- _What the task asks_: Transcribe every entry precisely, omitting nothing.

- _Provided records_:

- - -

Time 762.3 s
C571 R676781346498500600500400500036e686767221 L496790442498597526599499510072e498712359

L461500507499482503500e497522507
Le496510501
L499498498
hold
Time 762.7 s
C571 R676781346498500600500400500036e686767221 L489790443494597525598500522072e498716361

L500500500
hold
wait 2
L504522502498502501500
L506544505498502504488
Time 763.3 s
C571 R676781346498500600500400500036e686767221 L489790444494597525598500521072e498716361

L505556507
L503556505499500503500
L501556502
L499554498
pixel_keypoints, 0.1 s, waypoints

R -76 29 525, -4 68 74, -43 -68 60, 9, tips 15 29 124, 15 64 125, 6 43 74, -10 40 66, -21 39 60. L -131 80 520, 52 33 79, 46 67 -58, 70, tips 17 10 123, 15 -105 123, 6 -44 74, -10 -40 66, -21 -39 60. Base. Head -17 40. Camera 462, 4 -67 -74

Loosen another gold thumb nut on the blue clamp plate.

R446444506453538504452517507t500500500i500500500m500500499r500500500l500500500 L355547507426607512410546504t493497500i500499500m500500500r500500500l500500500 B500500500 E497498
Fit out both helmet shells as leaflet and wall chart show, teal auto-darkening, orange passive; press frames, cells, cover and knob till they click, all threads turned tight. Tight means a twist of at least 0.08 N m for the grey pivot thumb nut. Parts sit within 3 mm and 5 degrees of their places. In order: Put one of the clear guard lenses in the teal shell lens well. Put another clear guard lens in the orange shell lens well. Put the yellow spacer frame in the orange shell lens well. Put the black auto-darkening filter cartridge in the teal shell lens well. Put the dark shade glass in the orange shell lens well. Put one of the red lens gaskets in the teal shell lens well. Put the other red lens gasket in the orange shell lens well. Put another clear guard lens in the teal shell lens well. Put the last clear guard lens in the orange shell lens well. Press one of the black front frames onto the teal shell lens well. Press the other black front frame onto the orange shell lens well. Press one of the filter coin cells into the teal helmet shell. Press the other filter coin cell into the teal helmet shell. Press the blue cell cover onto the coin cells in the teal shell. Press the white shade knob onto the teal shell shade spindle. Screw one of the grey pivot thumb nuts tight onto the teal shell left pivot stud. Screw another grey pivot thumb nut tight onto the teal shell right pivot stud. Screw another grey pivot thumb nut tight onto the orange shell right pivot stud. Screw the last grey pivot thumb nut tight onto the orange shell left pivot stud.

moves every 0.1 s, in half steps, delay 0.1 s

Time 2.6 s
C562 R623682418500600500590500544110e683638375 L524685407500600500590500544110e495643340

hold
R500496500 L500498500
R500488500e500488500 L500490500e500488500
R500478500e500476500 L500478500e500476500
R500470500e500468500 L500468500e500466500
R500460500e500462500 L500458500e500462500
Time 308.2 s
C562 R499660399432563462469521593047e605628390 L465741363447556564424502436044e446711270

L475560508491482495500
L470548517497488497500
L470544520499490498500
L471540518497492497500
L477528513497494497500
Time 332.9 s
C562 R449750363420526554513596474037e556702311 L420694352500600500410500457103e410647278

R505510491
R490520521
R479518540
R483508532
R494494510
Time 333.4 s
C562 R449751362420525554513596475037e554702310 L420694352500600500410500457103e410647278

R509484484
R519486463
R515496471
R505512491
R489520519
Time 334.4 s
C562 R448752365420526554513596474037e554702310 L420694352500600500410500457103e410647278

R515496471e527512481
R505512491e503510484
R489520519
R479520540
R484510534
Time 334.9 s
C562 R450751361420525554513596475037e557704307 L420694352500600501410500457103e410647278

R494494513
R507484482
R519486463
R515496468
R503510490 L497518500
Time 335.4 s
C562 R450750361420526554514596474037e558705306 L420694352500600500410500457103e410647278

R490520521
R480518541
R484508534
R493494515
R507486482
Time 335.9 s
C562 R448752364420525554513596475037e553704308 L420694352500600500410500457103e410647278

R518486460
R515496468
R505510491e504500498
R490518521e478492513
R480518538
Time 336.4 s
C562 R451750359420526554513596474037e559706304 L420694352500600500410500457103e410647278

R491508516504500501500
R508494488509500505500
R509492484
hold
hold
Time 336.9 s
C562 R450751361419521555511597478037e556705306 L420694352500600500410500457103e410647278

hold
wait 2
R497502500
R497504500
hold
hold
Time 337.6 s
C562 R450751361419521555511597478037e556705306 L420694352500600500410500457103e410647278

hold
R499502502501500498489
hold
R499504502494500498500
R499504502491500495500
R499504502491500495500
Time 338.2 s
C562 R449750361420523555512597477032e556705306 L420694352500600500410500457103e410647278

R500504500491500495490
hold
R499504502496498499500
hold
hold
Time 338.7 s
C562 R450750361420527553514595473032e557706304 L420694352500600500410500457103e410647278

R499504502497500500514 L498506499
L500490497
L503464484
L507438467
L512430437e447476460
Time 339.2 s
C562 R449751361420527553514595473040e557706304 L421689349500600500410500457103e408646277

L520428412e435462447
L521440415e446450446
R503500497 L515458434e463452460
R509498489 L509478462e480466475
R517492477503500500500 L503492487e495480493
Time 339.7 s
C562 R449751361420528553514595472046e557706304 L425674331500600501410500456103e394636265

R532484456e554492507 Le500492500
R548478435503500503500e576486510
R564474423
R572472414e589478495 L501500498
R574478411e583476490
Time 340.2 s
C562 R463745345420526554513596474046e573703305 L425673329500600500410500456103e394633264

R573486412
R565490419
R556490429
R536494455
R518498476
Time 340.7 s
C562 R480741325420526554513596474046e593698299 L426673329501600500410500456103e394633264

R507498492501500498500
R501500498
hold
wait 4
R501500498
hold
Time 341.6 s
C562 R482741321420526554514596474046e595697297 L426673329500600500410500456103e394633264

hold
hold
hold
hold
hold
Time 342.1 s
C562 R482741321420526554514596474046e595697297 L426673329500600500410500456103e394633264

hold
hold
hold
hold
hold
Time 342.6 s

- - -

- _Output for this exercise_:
Time 762.3 s
C571 R676781346498500600500400500036e686767221 L496790442498597526599499510072e498712359

L461500507499482503500e497522507
Le496510501
L499498498
hold
Time 762.7 s
C571 R676781346498500600500400500036e686767221 L489790443494597525598500522072e498716361

L500500500
hold
wait 2
L504522502498502501500
L506544505498502504488
Time 763.3 s
C571 R676781346498500600500400500036e686767221 L489790444494597525598500521072e498716361

L505556507
L503556505499500503500
L501556502
L499554498
pixel_keypoints, 0.1 s, waypoints

R -76 29 525, -4 68 74, -43 -68 60, 9, tips 15 29 124, 15 64 125, 6 43 74, -10 40 66, -21 39 60. L -131 80 520, 52 33 79, 46 67 -58, 70, tips 17 10 123, 15 -105 123, 6 -44 74, -10 -40 66, -21 -39 60. Base. Head -17 40. Camera 462, 4 -67 -74

Loosen another gold thumb nut on the blue clamp plate.

R446444506453538504452517507t500500500i500500500m500500499r500500500l500500500 L355547507426607512410546504t493497500i500499500m500500500r500500500l500500500 B500500500 E497498
Fit out both helmet shells as leaflet and wall chart show, teal auto-darkening, orange passive; press frames, cells, cover and knob till they click, all threads turned tight. Tight means a twist of at least 0.08 N m for the grey pivot thumb nut. Parts sit within 3 mm and 5 degrees of their places. In order: Put one of the clear guard lenses in the teal shell lens well. Put another clear guard lens in the orange shell lens well. Put the yellow spacer frame in the orange shell lens well. Put the black auto-darkening filter cartridge in the teal shell lens well. Put the dark shade glass in the orange shell lens well. Put one of the red lens gaskets in the teal shell lens well. Put the other red lens gasket in the orange shell lens well. Put another clear guard lens in the teal shell lens well. Put the last clear guard lens in the orange shell lens well. Press one of the black front frames onto the teal shell lens well. Press the other black front frame onto the orange shell lens well. Press one of the filter coin cells into the teal helmet shell. Press the other filter coin cell into the teal helmet shell. Press the blue cell cover onto the coin cells in the teal shell. Press the white shade knob onto the teal shell shade spindle. Screw one of the grey pivot thumb nuts tight onto the teal shell left pivot stud. Screw another grey pivot thumb nut tight onto the teal shell right pivot stud. Screw another grey pivot thumb nut tight onto the orange shell right pivot stud. Screw the last grey pivot thumb nut tight onto the orange shell left pivot stud.

moves every 0.1 s, in half steps, delay 0.1 s

Time 2.6 s
C562 R623682418500600500590500544110e683638375 L524685407500600500590500544110e495643340

hold
R500496500 L500498500
R500488500e500488500 L500490500e500488500
R500478500e500476500 L500478500e500476500
R500470500e500468500 L500468500e500466500
R500460500e500462500 L500458500e500462500
Time 308.2 s
C562 R499660399432563462469521593047e605628390 L465741363447556564424502436044e446711270

L475560508491482495500
L470548517497488497500
L470544520499490498500
L471540518497492497500
L477528513497494497500
Time 332.9 s
C562 R449750363420526554513596474037e556702311 L420694352500600500410500457103e410647278

R505510491
R490520521
R479518540
R483508532
R494494510
Time 333.4 s
C562 R449751362420525554513596475037e554702310 L420694352500600500410500457103e410647278

R509484484
R519486463
R515496471
R505512491
R489520519
Time 334.4 s
C562 R448752365420526554513596474037e554702310 L420694352500600500410500457103e410647278

R515496471e527512481
R505512491e503510484
R489520519
R479520540
R484510534
Time 334.9 s
C562 R450751361420525554513596475037e557704307 L420694352500600501410500457103e410647278

R494494513
R507484482
R519486463
R515496468
R503510490 L497518500
Time 335.4 s
C562 R450750361420526554514596474037e558705306 L420694352500600500410500457103e410647278

R490520521
R480518541
R484508534
R493494515
R507486482
Time 335.9 s
C562 R448752364420525554513596475037e553704308 L420694352500600500410500457103e410647278

R518486460
R515496468
R505510491e504500498
R490518521e478492513
R480518538
Time 336.4 s
C562 R451750359420526554513596474037e559706304 L420694352500600500410500457103e410647278

R491508516504500501500
R508494488509500505500
R509492484
hold
hold
Time 336.9 s
C562 R450751361419521555511597478037e556705306 L420694352500600500410500457103e410647278

hold
wait 2
R497502500
R497504500
hold
hold
Time 337.6 s
C562 R450751361419521555511597478037e556705306 L420694352500600500410500457103e410647278

hold
R499502502501500498489
hold
R499504502494500498500
R499504502491500495500
R499504502491500495500
Time 338.2 s
C562 R449750361420523555512597477032e556705306 L420694352500600500410500457103e410647278

R500504500491500495490
hold
R499504502496498499500
hold
hold
Time 338.7 s
C562 R450750361420527553514595473032e557706304 L420694352500600500410500457103e410647278

R499504502497500500514 L498506499
L500490497
L503464484
L507438467
L512430437e447476460
Time 339.2 s
C562 R449751361420527553514595473040e557706304 L421689349500600500410500457103e408646277

L520428412e435462447
L521440415e446450446
R503500497 L515458434e463452460
R509498489 L509478462e480466475
R517492477503500500500 L503492487e495480493
Time 339.7 s
C562 R449751361420528553514595472046e557706304 L425674331500600501410500456103e394636265

R532484456e554492507 Le500492500
R548478435503500503500e576486510
R564474423
R572472414e589478495 L501500498
R574478411e583476490
Time 340.2 s
C562 R463745345420526554513596474046e573703305 L425673329500600500410500456103e394633264

R573486412
R565490419
R556490429
R536494455
R518498476
Time 340.7 s
C562 R480741325420526554513596474046e593698299 L426673329501600500410500456103e394633264

R507498492501500498500
R501500498
hold
wait 4
R501500498
hold
Time 341.6 s
C562 R482741321420526554514596474046e595697297 L426673329500600500410500456103e394633264

hold
hold
hold
hold
hold
Time 342.1 s
C562 R482741321420526554514596474046e595697297 L426673329500600500410500456103e394633264

hold
hold
hold
hold
hold
Time 342.6 s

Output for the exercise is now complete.